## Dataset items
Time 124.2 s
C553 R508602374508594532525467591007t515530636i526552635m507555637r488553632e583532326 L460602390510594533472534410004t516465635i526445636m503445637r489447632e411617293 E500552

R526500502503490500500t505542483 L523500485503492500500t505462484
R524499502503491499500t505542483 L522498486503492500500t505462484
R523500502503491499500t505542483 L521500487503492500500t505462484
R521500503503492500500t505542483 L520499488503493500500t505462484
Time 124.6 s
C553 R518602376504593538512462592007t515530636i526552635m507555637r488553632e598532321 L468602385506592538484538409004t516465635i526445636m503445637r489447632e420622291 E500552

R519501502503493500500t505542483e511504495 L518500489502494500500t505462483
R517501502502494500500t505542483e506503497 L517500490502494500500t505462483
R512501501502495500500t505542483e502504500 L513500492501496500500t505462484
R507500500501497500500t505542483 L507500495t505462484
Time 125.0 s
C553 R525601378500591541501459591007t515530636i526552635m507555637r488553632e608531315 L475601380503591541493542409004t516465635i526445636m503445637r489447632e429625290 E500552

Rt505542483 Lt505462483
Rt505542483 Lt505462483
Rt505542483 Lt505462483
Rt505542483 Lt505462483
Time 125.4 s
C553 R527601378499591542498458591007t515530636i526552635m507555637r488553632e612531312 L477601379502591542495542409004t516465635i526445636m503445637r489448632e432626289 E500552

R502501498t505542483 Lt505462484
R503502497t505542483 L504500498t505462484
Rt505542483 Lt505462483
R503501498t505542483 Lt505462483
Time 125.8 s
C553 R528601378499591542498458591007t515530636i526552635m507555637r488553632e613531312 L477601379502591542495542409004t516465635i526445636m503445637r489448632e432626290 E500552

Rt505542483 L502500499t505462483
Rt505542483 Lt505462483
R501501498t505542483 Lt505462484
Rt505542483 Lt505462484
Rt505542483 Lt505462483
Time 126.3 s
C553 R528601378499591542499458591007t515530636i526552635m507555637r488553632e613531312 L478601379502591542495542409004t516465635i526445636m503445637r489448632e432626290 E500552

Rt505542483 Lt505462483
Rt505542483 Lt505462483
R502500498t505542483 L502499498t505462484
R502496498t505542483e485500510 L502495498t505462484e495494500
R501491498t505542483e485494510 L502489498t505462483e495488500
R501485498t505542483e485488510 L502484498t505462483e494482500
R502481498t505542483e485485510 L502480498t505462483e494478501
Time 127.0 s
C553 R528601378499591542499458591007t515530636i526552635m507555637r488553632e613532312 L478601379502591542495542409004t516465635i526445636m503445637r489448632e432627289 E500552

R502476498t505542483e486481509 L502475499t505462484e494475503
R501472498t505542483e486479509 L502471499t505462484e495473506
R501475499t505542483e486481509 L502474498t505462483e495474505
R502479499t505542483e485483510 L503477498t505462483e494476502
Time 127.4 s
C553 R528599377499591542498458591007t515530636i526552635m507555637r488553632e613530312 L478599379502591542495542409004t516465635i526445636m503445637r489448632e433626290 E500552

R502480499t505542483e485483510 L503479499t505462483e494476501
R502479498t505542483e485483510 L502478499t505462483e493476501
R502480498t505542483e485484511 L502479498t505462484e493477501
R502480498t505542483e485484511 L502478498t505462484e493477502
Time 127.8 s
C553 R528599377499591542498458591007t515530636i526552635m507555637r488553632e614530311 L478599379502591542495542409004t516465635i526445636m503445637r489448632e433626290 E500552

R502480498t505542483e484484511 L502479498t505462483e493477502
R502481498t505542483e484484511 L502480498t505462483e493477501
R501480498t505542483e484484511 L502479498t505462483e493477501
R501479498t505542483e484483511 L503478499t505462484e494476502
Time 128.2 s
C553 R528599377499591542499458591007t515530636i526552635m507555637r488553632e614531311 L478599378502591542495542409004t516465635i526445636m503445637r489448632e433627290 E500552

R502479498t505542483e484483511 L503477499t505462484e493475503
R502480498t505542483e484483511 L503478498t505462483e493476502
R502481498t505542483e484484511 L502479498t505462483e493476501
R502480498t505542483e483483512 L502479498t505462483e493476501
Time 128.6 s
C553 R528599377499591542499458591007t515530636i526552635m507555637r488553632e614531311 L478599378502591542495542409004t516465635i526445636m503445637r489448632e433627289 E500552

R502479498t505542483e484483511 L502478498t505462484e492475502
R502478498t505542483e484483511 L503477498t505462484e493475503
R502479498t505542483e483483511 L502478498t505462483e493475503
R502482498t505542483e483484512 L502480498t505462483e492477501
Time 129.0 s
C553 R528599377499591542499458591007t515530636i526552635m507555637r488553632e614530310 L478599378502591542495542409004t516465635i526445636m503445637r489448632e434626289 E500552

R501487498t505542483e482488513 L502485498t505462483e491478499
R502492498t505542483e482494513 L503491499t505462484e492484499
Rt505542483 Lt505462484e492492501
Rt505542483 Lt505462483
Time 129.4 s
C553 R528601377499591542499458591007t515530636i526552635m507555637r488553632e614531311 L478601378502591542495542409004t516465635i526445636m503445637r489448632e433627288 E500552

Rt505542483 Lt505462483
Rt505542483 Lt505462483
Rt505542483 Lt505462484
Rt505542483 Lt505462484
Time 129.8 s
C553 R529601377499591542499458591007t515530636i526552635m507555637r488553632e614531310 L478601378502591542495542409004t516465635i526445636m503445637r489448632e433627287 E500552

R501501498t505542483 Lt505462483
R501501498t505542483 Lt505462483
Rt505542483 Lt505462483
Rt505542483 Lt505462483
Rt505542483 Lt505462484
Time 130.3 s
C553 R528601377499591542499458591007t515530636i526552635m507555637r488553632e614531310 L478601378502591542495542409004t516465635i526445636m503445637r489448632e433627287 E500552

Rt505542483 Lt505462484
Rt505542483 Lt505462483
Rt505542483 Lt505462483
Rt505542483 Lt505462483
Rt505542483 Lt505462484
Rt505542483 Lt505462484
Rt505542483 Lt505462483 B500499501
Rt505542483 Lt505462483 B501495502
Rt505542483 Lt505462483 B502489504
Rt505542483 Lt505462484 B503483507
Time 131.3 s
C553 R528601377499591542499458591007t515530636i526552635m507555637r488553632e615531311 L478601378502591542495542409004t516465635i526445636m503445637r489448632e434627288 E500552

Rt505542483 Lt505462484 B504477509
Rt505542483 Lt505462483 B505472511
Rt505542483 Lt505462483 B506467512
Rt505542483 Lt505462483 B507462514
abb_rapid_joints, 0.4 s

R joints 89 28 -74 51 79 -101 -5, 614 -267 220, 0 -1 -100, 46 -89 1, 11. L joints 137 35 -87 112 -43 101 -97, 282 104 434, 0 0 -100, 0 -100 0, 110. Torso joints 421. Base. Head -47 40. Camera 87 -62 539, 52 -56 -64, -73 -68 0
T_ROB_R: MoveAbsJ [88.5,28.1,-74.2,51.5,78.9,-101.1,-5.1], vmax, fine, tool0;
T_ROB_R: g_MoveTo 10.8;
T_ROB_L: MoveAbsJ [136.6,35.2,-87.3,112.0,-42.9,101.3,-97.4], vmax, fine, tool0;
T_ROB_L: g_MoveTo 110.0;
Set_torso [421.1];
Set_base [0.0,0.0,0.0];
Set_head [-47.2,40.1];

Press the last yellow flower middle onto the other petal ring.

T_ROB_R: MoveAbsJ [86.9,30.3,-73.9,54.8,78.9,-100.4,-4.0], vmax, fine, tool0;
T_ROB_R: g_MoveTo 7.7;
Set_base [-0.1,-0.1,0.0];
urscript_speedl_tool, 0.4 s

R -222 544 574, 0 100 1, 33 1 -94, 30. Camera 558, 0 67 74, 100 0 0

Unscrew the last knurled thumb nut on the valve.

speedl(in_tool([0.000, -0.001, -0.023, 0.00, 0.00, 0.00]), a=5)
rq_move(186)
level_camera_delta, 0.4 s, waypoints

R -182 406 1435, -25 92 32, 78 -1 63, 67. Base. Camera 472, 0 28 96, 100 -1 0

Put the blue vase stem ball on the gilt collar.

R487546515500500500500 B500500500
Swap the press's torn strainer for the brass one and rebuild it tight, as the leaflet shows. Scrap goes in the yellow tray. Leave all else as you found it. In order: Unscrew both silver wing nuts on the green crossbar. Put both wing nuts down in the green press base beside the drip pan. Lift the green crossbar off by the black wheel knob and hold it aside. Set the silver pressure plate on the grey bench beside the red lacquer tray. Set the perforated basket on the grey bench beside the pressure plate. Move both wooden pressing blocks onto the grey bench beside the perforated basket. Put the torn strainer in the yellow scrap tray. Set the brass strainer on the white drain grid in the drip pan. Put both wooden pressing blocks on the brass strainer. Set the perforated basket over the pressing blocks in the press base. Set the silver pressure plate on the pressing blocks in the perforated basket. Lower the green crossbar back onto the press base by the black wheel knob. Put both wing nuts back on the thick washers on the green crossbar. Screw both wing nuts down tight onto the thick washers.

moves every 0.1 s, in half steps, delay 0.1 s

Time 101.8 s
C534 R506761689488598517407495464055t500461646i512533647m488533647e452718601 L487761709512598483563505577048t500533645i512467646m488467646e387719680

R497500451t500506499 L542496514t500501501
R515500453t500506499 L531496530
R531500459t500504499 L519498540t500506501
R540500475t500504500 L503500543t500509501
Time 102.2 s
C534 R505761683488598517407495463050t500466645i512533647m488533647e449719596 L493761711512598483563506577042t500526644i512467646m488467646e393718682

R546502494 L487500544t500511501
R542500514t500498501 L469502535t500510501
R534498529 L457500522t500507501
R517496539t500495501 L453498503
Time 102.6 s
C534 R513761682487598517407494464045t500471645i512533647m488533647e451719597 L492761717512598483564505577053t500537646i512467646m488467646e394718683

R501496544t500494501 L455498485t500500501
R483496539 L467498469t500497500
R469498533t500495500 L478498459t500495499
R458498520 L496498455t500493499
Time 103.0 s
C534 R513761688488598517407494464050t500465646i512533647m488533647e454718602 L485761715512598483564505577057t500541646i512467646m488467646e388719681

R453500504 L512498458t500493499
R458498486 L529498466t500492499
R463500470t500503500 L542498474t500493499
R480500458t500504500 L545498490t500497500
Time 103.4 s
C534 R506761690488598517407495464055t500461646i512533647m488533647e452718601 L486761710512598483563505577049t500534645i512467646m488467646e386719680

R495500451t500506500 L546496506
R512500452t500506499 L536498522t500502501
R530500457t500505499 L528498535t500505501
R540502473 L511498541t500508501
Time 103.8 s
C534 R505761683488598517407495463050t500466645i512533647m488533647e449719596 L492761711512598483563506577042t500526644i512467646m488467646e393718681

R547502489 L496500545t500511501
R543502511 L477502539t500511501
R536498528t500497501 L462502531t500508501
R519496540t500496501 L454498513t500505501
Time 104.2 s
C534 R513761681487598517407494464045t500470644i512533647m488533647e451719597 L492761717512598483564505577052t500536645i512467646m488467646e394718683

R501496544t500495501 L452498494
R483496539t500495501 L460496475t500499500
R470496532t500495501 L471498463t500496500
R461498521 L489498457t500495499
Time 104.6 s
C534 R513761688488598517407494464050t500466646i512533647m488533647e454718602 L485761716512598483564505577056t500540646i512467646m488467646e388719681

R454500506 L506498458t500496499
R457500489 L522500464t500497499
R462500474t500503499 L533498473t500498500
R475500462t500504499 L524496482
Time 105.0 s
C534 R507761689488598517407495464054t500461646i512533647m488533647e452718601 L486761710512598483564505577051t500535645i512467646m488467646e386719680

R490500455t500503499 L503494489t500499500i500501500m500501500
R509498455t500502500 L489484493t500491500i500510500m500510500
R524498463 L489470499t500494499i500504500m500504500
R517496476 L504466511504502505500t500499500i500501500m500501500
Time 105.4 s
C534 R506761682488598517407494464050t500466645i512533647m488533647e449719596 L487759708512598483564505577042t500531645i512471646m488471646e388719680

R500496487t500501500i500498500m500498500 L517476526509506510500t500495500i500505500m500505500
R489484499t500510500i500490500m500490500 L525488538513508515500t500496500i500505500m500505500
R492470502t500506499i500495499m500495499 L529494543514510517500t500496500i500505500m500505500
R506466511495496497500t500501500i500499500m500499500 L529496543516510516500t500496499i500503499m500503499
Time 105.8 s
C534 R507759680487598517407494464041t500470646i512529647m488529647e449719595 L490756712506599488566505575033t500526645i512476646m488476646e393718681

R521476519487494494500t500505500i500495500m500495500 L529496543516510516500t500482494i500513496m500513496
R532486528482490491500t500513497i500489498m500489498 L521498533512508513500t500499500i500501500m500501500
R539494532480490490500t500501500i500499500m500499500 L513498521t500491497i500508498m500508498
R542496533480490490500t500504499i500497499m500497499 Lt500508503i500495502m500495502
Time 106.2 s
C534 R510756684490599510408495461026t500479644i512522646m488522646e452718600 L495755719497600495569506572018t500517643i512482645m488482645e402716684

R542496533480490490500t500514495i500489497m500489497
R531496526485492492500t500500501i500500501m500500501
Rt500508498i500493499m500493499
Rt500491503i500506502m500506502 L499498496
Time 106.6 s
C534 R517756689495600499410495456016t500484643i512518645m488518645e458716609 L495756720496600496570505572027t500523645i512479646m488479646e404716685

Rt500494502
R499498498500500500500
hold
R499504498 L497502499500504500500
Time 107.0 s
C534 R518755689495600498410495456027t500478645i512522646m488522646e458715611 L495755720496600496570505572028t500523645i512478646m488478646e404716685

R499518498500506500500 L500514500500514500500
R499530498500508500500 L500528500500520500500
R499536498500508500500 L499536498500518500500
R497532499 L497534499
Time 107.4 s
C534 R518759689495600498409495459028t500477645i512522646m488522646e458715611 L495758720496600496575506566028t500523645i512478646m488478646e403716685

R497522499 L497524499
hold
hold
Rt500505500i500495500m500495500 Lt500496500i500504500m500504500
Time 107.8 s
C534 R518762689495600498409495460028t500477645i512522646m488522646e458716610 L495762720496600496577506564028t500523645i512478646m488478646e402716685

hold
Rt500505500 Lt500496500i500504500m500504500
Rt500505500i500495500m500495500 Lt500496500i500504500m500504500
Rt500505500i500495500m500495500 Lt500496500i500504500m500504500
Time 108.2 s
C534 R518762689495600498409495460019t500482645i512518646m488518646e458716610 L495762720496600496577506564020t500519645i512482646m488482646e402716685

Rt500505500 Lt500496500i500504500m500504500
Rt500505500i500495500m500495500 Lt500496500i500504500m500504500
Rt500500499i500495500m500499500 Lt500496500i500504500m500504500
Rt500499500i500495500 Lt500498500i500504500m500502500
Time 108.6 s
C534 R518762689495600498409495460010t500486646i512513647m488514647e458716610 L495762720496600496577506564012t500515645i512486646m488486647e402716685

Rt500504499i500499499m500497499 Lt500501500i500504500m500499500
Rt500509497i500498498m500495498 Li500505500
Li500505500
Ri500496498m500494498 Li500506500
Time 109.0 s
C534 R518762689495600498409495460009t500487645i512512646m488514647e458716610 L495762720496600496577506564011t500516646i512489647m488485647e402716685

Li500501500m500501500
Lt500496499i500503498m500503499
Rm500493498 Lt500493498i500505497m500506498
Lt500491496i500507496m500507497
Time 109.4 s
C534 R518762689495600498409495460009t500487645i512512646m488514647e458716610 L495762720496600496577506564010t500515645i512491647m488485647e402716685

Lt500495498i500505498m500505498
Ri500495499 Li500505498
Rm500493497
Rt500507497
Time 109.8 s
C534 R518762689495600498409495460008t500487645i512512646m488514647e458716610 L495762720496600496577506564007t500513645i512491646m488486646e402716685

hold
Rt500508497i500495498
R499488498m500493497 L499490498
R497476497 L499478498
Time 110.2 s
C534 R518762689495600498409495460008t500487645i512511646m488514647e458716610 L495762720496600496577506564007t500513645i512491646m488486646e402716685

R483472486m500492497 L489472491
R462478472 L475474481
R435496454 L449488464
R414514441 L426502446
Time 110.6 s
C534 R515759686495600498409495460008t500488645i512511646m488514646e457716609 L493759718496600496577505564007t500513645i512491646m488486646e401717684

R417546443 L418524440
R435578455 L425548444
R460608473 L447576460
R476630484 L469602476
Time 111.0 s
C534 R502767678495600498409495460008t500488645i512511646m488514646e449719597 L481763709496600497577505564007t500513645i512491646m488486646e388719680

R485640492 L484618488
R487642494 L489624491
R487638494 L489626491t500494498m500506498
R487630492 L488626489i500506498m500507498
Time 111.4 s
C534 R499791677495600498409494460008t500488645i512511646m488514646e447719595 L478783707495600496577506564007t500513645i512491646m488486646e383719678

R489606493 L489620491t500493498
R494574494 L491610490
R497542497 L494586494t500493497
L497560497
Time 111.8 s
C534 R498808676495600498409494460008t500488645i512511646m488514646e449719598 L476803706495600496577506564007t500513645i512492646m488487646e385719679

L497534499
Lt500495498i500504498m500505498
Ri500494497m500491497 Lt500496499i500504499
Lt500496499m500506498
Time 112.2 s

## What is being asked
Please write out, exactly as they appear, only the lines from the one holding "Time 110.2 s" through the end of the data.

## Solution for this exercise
Time 110.2 s
C534 R518762689495600498409495460008t500487645i512511646m488514647e458716610 L495762720496600496577506564007t500513645i512491646m488486646e402716685

R483472486m500492497 L489472491
R462478472 L475474481
R435496454 L449488464
R414514441 L426502446
Time 110.6 s
C534 R515759686495600498409495460008t500488645i512511646m488514646e457716609 L493759718496600496577505564007t500513645i512491646m488486646e401717684

R417546443 L418524440
R435578455 L425548444
R460608473 L447576460
R476630484 L469602476
Time 111.0 s
C534 R502767678495600498409495460008t500488645i512511646m488514646e449719597 L481763709496600497577505564007t500513645i512491646m488486646e388719680

R485640492 L484618488
R487642494 L489624491
R487638494 L489626491t500494498m500506498
R487630492 L488626489i500506498m500507498
Time 111.4 s
C534 R499791677495600498409494460008t500488645i512511646m488514646e447719595 L478783707495600496577506564007t500513645i512491646m488486646e383719678

R489606493 L489620491t500493498
R494574494 L491610490
R497542497 L494586494t500493497
L497560497
Time 111.8 s
C534 R498808676495600498409494460008t500488645i512511646m488514646e449719598 L476803706495600496577506564007t500513645i512492646m488487646e385719679

L497534499
Lt500495498i500504498m500505498
Ri500494497m500491497 Lt500496499i500504499
Lt500496499m500506498
Time 112.2 s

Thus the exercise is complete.